Let’s take a look at the “data.txt”:
One of the pitfalls of “rot” ciphers is the fact that spaces and quantity of letters remains the same as the original text. So in this example we can guess that the first few words are very likely to be “The password is”. Knowing that the the positions are rotated by 13, we can rewrite the message by simply taking it letter by letter and counting back 13 positions. We can just copy this message and drop it into a website that will decode it such as rot13.com.
We should learn how to do this in the terminal though and luckily there’s a command for it: tr. tr is the “translate” function and it will accept an input to decipher followed by the “key”. Since computers in general are case sensitive, the capital and minimal alphabet sets are considered to be two distinct alphabets. One last thing to keep in mind with Caesar Ciphers is that it “wraps” around when it reaches the last letter of the alphabet on either end. So if we’re still counting and reach the letter “z”, we need to go back to the letter “a” and keep counting.
To use tr we need to specify the “original” then the key. In this case, our command would be cat data.txt | tr [a-z][A-Z] [n-za-m][N-ZA-M]. We’re essentially telling tr that for the set of “a to z” and “A to Z”, reorder the letters to start at “n” and continue until it wraps back around to “m” for both capital and minimal letters. Given that we can tell tr to use different “rot” numbers for capital and minimal letters, we can further complicate our cipher by giving it different rotations. This is what the file really says:
Sure enough, we guess the first part correctly and we now have the password.

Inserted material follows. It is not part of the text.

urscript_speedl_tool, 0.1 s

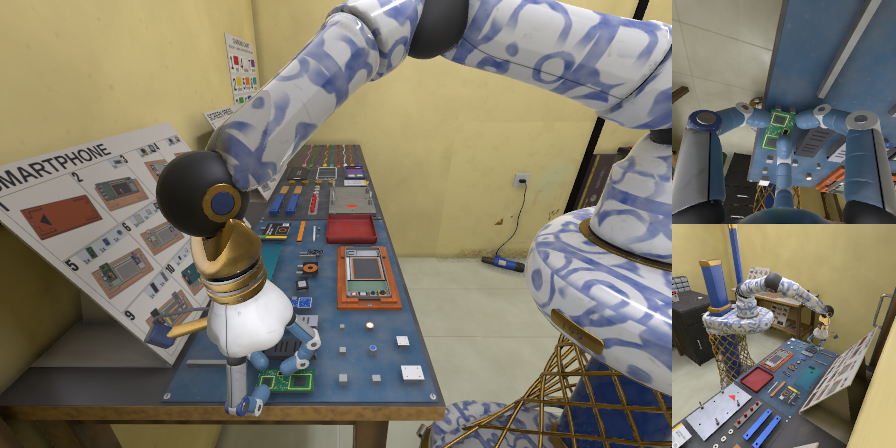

In the “old world” before long distance communications were so common, it wasn’t difficult to agree on a key for deciphering messages; this is what’s now called a pre-shared key or PSK. Ciphers were commonly used for wartime communications and as such the parties involved would be physically present and agree on a key before separating. In today’s environment where long distance communications are commonplace and private, it’s not so feasible to physically meet everytime to decide on some key. This was resolved with the advent of Public Key Infrastructure or PKI: keys are now generated in a way that makes it possible to exchange information privately without ever having to decide on a PSK first.
PKI works by producing two distinctly different and but long and mathematically related keys. One of the keys is designated to be the “private” key and the other is the “public” key. The public key is known to everyone and is in some cases even broadcasted while the private key is kept secret. We’ll call this person who created this first key pair Bob. Another individual, Alice, also creates her own pair of public and private keys. She also broadcasts her public key and keeps her private one a secret. If Alice wants to talk to Bob, she creates a message and encrypts it using Bob’s public key (which is known to everyone). The “magic” of PKI is that this message, encrypted with Bob’s public key, is now only decipherable with Bob’s private key. Not even the original sender of the message, Alice, can decrypt the message she encrypted.
We’ve now covered two methods of encryption: PSK and PKI. These two encryption methods are examples of symmetric and asymmetric encryption. PSK is symmetric because both parties are using the same key to encrypt and decrypt the message. PKI is asymmetric because the encryption and decryption are split between two distinct keys. These are the two principles behind most encryption in the world today and all the different algorithms essentially rely on these two “methods”.
In fact, we’ve essentially been using PSK to log into our bandit levels and we’ll eventually use PKI as well. Later we’ll get into more detail about the pros and cons of both encryption methods, the different uses, and even cracking them.